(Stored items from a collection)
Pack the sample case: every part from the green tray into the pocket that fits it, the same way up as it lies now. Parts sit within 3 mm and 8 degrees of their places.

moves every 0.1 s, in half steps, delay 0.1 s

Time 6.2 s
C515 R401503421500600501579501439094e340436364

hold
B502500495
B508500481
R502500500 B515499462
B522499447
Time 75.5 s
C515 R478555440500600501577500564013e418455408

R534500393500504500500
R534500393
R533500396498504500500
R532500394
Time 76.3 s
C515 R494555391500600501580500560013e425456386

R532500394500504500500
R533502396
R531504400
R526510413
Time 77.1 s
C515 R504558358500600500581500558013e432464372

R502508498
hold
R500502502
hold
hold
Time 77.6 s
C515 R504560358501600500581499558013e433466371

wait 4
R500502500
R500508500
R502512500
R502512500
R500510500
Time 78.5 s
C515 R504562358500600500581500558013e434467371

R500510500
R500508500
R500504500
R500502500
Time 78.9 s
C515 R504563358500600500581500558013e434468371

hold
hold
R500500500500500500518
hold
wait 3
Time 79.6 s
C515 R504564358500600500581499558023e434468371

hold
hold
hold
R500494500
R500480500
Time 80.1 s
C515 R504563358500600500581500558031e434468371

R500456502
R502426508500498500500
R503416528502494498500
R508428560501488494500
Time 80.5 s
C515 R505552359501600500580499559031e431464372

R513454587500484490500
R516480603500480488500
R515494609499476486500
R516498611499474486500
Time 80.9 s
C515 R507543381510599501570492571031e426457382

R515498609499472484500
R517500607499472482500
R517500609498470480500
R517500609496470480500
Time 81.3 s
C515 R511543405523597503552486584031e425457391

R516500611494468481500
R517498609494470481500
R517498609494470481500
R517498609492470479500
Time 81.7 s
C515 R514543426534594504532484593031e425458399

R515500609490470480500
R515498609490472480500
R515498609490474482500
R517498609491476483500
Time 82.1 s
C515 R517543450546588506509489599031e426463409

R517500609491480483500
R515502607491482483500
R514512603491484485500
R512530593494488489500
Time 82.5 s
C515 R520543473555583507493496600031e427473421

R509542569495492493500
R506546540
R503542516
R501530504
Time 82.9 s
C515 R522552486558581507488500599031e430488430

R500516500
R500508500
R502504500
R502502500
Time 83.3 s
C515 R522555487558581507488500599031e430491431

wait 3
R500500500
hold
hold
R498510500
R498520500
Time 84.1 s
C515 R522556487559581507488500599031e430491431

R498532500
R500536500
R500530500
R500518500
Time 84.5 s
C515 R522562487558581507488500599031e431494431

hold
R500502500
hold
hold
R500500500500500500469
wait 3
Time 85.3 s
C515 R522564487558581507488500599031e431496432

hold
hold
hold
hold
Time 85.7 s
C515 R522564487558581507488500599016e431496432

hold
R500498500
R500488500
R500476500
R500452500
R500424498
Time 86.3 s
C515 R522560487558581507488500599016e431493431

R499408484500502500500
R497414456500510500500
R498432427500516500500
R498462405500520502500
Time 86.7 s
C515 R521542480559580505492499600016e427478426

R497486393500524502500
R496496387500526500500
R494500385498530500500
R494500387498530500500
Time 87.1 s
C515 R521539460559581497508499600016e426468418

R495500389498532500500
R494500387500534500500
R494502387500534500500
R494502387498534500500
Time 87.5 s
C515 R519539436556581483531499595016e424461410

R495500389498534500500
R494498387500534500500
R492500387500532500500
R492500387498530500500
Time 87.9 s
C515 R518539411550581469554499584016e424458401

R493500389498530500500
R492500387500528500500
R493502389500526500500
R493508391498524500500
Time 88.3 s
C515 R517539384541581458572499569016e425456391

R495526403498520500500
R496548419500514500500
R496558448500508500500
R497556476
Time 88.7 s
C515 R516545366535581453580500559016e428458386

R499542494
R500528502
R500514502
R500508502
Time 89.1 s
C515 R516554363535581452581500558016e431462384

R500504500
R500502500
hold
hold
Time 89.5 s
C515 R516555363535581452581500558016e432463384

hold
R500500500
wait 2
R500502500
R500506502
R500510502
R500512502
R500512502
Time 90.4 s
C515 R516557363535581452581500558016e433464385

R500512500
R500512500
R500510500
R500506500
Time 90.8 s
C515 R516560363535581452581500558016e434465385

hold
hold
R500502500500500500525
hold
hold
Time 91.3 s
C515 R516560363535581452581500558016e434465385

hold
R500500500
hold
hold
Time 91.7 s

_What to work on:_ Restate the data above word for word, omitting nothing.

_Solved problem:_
Pack the sample case: every part from the green tray into the pocket that fits it, the same way up as it lies now. Parts sit within 3 mm and 8 degrees of their places.

moves every 0.1 s, in half steps, delay 0.1 s

Time 6.2 s
C515 R401503421500600501579501439094e340436364

hold
B502500495
B508500481
R502500500 B515499462
B522499447
Time 75.5 s
C515 R478555440500600501577500564013e418455408

R534500393500504500500
R534500393
R533500396498504500500
R532500394
Time 76.3 s
C515 R494555391500600501580500560013e425456386

R532500394500504500500
R533502396
R531504400
R526510413
Time 77.1 s
C515 R504558358500600500581500558013e432464372

R502508498
hold
R500502502
hold
hold
Time 77.6 s
C515 R504560358501600500581499558013e433466371

wait 4
R500502500
R500508500
R502512500
R502512500
R500510500
Time 78.5 s
C515 R504562358500600500581500558013e434467371

R500510500
R500508500
R500504500
R500502500
Time 78.9 s
C515 R504563358500600500581500558013e434468371

hold
hold
R500500500500500500518
hold
wait 3
Time 79.6 s
C515 R504564358500600500581499558023e434468371

hold
hold
hold
R500494500
R500480500
Time 80.1 s
C515 R504563358500600500581500558031e434468371

R500456502
R502426508500498500500
R503416528502494498500
R508428560501488494500
Time 80.5 s
C515 R505552359501600500580499559031e431464372

R513454587500484490500
R516480603500480488500
R515494609499476486500
R516498611499474486500
Time 80.9 s
C515 R507543381510599501570492571031e426457382

R515498609499472484500
R517500607499472482500
R517500609498470480500
R517500609496470480500
Time 81.3 s
C515 R511543405523597503552486584031e425457391

R516500611494468481500
R517498609494470481500
R517498609494470481500
R517498609492470479500
Time 81.7 s
C515 R514543426534594504532484593031e425458399

R515500609490470480500
R515498609490472480500
R515498609490474482500
R517498609491476483500
Time 82.1 s
C515 R517543450546588506509489599031e426463409

R517500609491480483500
R515502607491482483500
R514512603491484485500
R512530593494488489500
Time 82.5 s
C515 R520543473555583507493496600031e427473421

R509542569495492493500
R506546540
R503542516
R501530504
Time 82.9 s
C515 R522552486558581507488500599031e430488430

R500516500
R500508500
R502504500
R502502500
Time 83.3 s
C515 R522555487558581507488500599031e430491431

wait 3
R500500500
hold
hold
R498510500
R498520500
Time 84.1 s
C515 R522556487559581507488500599031e430491431

R498532500
R500536500
R500530500
R500518500
Time 84.5 s
C515 R522562487558581507488500599031e431494431

hold
R500502500
hold
hold
R500500500500500500469
wait 3
Time 85.3 s
C515 R522564487558581507488500599031e431496432

hold
hold
hold
hold
Time 85.7 s
C515 R522564487558581507488500599016e431496432

hold
R500498500
R500488500
R500476500
R500452500
R500424498
Time 86.3 s
C515 R522560487558581507488500599016e431493431

R499408484500502500500
R497414456500510500500
R498432427500516500500
R498462405500520502500
Time 86.7 s
C515 R521542480559580505492499600016e427478426

R497486393500524502500
R496496387500526500500
R494500385498530500500
R494500387498530500500
Time 87.1 s
C515 R521539460559581497508499600016e426468418

R495500389498532500500
R494500387500534500500
R494502387500534500500
R494502387498534500500
Time 87.5 s
C515 R519539436556581483531499595016e424461410

R495500389498534500500
R494498387500534500500
R492500387500532500500
R492500387498530500500
Time 87.9 s
C515 R518539411550581469554499584016e424458401

R493500389498530500500
R492500387500528500500
R493502389500526500500
R493508391498524500500
Time 88.3 s
C515 R517539384541581458572499569016e425456391

R495526403498520500500
R496548419500514500500
R496558448500508500500
R497556476
Time 88.7 s
C515 R516545366535581453580500559016e428458386

R499542494
R500528502
R500514502
R500508502
Time 89.1 s
C515 R516554363535581452581500558016e431462384

R500504500
R500502500
hold
hold
Time 89.5 s
C515 R516555363535581452581500558016e432463384

hold
R500500500
wait 2
R500502500
R500506502
R500510502
R500512502
R500512502
Time 90.4 s
C515 R516557363535581452581500558016e433464385

R500512500
R500512500
R500510500
R500506500
Time 90.8 s
C515 R516560363535581452581500558016e434465385

hold
hold
R500502500500500500525
hold
hold
Time 91.3 s
C515 R516560363535581452581500558016e434465385

hold
R500500500
hold
hold
Time 91.7 s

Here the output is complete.